Limitations in processor design mean the ‘free lunch’ is over for software developers, as we come to terms with the fact that chips simply aren’t going to get much faster. Matt Nicholson went to Think Parallel, Intel’s conference held in Lisbon in April 2007, to find out more.
Originally published on DNJ Online, Jun 2007
Up until now, programmers have had it easy. Ever since the first 16-bit processors appeared in the late 1970s, processor speeds have been increasing at an exponential rate, doubling every two years, or more recently, every 18 months. The modern Intel Pentium 4 offers 10,000 times the processing speed of the 8086, found in the original IBM PC. However the essential architecture has remained unchanged, which means programs which ran on last year’s processors continue to run on today’s, only faster. They may need to be recompiled to take advantage of the latest technology, but in the end it has always been hard disk or network access that caused the bottleneck and that wasn’t a coder’s problem.
However, as we found out at Think Parallel, Intel’s EMEA Channel Conference 2.0 held in Lisbon in April 2007, that’s about to change. Here Herb Sutter, Microsoft Software Architect and chair of the C++ Standards Committee, told us in the opening keynote, “Your free lunch is over.” Up until recently, clock speed has increased along with processing speed, from the 4.77MHz of the 8086 to the 3.2GHz of the Pentium 4. However Intel abandoned plans for a 4GHz processor in 2004, and since then maximum processor speeds have increased to only around 3.8GHz.
Why is this? As James Reinders of Intel Software told us, it is not because Moore’s law, which states that the density of transistors doubles every two years, no longer applies. Intel’s current generation of processors are constructed using a 65nm process and Intel plans to introduce a 45nm process in 2008, followed by 32nm in 2010 and 22nm in 2012. It is because faster processor speeds require too much power and generate too much heat, which cannot be dissipated fast enough. Higher transistor density can be used to build larger caches, which reduce the memory bottleneck, or to put graphic processors or network interfaces on the chip, but when it comes to cramming more processing cycles into each second, we’re rapidly approaching a brick wall.
The solution is to put more than one processing core on a single chip. Rather than attempt to do one thing after another at an ever higher speed, try doing more than one thing at the same time. Build a two-core processor and you should be able to do twice as much without increasing clock speed. Put in four cores and you should be able to do four times as much. Most new desktops and even laptops are now dual-core and Intel is talking about introducing four core processors by 2008, and 64 cores by 2011.
The concurrency catch
However there is a catch. Most of us write programs on the assumption that instructions will be executed sequentially. Try and execute more than one instruction at the same time and you can run into problems – particularly if each thread is writing to and reading from the same memory locations.
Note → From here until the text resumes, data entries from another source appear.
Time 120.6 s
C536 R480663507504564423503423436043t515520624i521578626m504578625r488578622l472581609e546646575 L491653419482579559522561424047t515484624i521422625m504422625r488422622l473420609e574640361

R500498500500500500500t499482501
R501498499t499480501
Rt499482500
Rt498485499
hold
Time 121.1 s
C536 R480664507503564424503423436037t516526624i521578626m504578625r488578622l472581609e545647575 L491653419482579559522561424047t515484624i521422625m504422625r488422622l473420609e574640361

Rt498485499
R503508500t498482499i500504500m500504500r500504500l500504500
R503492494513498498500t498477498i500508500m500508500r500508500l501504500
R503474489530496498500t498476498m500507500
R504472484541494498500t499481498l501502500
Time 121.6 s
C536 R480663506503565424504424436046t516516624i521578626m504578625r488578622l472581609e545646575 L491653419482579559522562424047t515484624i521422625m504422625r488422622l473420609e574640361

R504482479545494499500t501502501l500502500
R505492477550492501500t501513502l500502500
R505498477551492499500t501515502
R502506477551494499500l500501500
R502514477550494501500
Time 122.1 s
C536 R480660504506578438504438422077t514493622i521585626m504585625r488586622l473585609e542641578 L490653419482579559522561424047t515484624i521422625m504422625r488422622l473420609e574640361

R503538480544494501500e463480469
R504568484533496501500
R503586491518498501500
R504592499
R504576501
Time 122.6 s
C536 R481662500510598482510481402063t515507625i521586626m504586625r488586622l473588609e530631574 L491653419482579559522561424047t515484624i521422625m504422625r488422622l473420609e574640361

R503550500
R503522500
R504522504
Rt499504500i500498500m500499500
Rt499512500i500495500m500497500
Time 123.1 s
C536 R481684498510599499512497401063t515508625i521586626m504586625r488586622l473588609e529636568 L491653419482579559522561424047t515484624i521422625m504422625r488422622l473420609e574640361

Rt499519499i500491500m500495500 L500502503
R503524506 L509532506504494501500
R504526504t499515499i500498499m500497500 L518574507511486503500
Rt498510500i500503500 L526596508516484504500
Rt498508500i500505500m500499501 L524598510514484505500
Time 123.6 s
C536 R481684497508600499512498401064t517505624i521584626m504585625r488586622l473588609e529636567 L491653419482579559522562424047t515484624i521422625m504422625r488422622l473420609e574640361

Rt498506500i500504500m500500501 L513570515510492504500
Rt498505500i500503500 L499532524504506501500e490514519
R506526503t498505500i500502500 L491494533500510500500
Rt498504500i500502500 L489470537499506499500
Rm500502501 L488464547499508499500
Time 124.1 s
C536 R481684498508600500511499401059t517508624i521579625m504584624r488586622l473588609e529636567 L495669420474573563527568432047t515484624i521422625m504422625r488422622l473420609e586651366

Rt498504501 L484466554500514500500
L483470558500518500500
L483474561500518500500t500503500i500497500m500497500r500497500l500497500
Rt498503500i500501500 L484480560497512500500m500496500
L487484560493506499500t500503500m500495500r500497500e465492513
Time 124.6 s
Herb Sutter went on to discuss the ‘three pillars’ of parallelisation. First of all there is the move from synchronous operation, where a program makes a function call and waits for the response, to asynchronous operation, where code can get on with something else until the result is ready. Then there are concurrent collections, where the same operation needs to be done on a collection of objects. If there are no dependencies then such operations can be executed in parallel. Finally there are ‘mutable shared state’ situations, where threads could find themselves treading on each others toes, perhaps creating deadlocks or race conditions where the value of a variable becomes dependent on which thread got there first. This is where parallelisation becomes hard.
Reinders emphasised the need to ‘think parallel’ from the start. He used the example of sending out invitations to a party which involves a series of tasks, starting with folding the invite, stuffing it in an envelope, sealing the envelope, looking up and writing the guest’s address, stamping the envelope and finishing by putting it in the mail.
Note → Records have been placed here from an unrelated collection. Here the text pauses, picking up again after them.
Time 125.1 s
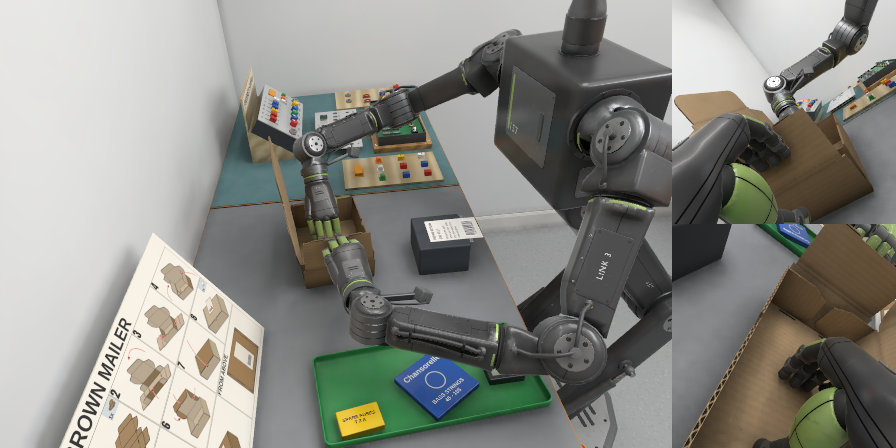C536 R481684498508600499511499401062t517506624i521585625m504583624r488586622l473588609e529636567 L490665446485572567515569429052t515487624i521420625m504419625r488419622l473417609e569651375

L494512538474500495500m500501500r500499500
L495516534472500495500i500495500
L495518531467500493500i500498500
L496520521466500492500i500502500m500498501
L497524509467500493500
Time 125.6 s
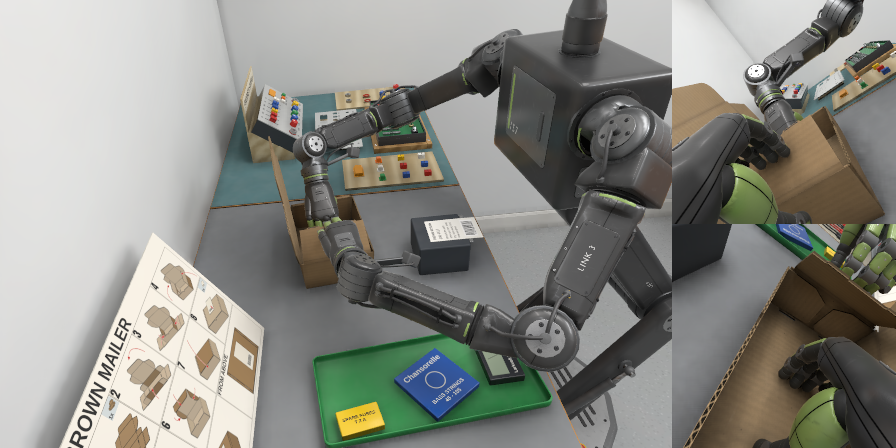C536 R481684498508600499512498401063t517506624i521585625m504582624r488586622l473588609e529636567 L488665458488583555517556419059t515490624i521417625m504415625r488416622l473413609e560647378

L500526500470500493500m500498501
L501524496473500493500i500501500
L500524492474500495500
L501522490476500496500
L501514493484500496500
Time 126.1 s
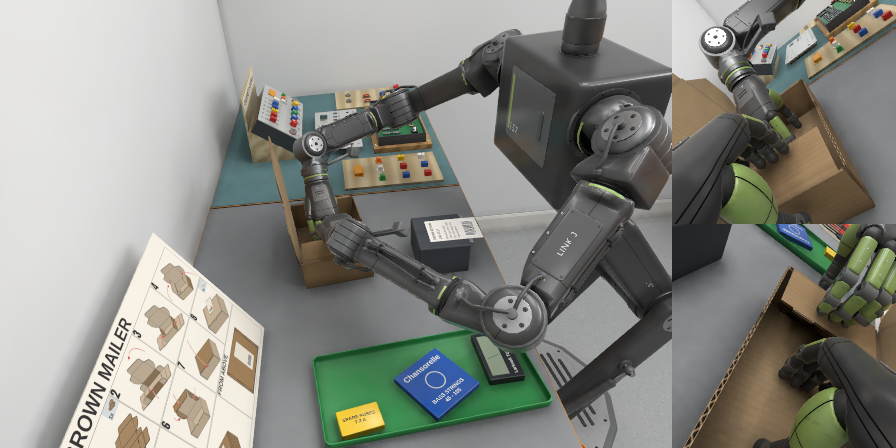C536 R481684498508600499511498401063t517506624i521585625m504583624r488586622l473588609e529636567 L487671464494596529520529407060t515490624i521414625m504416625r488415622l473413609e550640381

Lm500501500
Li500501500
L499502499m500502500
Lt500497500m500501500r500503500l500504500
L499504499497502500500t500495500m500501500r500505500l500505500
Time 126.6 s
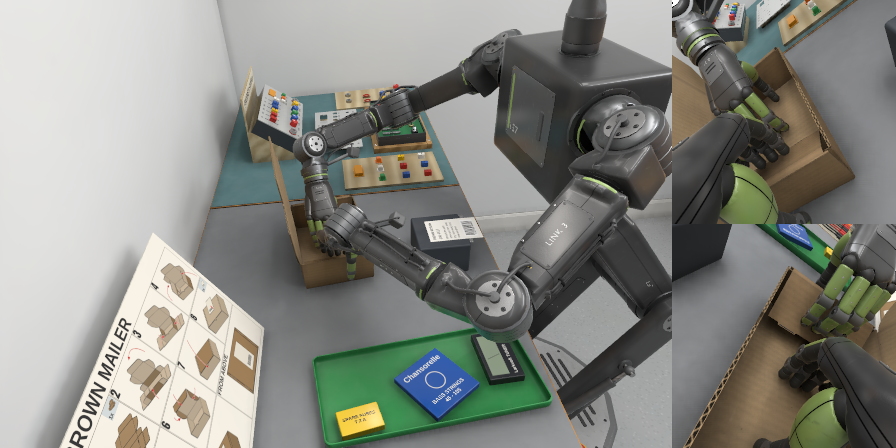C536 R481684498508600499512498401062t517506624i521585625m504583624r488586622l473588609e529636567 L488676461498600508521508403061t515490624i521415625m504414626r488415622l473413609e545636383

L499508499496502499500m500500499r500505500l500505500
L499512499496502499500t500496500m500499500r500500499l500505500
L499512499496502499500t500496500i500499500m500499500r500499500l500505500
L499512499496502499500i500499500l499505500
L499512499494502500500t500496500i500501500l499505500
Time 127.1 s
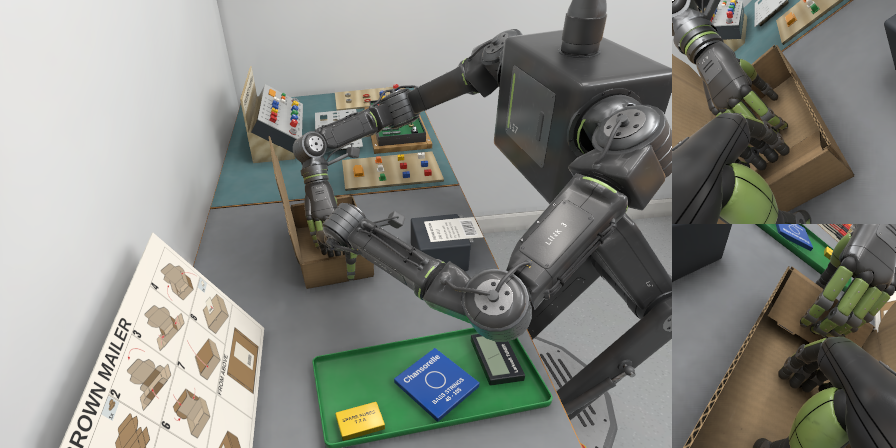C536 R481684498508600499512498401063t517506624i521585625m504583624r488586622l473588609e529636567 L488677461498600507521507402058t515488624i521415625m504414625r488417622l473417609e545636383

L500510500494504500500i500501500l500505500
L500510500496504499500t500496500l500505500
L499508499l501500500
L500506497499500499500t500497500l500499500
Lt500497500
If we had six volunteers we could speed up the task in a number of ways. We could put each person in charge of their own pipeline, but that could cause problems at the addressing stage, ensuring that the same address didn’t end up on more than one envelope. We could give each person a separate task, so creating a pipeline with the first person folding an invite and passing it to the second, and so on down the line, but that could result in a bottleneck at the more time-consuming addressing stage.
A better solution would be to ‘parallelise’ those tasks that take more time and serialise the others to take advantage of resources, so perhaps allocating two people to the addressing stage while having one handle both the folding and the stuffing stage. If another six volunteers turned up, making a dozen in all, we could get through the process even quicker by putting four people on the addressing stage, and so forth.
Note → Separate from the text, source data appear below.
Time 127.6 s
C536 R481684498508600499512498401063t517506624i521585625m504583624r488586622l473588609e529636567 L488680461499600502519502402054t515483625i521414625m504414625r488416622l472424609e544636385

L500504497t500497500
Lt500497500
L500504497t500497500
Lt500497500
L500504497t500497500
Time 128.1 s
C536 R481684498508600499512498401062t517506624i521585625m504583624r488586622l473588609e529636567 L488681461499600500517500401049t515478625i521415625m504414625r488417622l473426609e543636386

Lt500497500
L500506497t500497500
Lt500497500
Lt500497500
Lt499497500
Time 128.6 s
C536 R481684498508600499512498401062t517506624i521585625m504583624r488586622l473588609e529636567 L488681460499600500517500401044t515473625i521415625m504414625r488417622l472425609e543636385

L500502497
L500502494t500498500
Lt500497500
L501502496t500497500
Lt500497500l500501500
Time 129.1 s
As Reinders pointed out, we are currently at what is arguably the most difficult point in the transition to multi-core in that most programs that are written for parallel processing run slower on single-core processors than programs written specifically for serial processing. However once multi-core processors become the norm, programmers will find that they once again benefit from a free lunch – provided they have written code that scales to the number of cores available.
Intel has tools to facilitate parallel programming at all stages of the software cycle. These include support for the OpenMP standard, which defines pragmas that you use in your source code to specify parallel operations, and for MPI (Message Passing Interface) which is aimed more at clusters:
Intel Threading Building Blocks 1.1 gives C++ developers a library of functions with names like ParallelFor, ParallelSort and ConcurrentQueue. Math Kernel Library (MKL) 9.1 and Integrated Performance Primitives (IPP) 5.2 provide math and media-related functions. All are optimised for multi-core clients running Linux, Windows or Mac OS. MKL has a Cluster Edition and also supports Fortran. There is also the Intel MPI Library 3.0 which supports both C++ and Fortran but is currently only available for Linux.
Intel Thread Checker 3.1 finds deadlocks and data races, VTune Analyzer 9.0 is good for identifying areas that could be optimised for parallel processing, while Thread Profiler 3.1 shows how threads are actually being used as the program runs. All work with Windows and Linux and support OpenMP. Intel Trace Analyzer and Collector 7.0 helps analyze MPI programs with support for C, C++ and Fortran on Linux.
Intel has Fortran and C++ compilers that are optimised for multi-core operation and support OpenMP. Version 10.0 of its compiler range was announced at the conference (see News section for more details). Cluster OpenMP support, which allows OpenMP to be used in cluster as well as multi-core environments, is available for the Linux versions.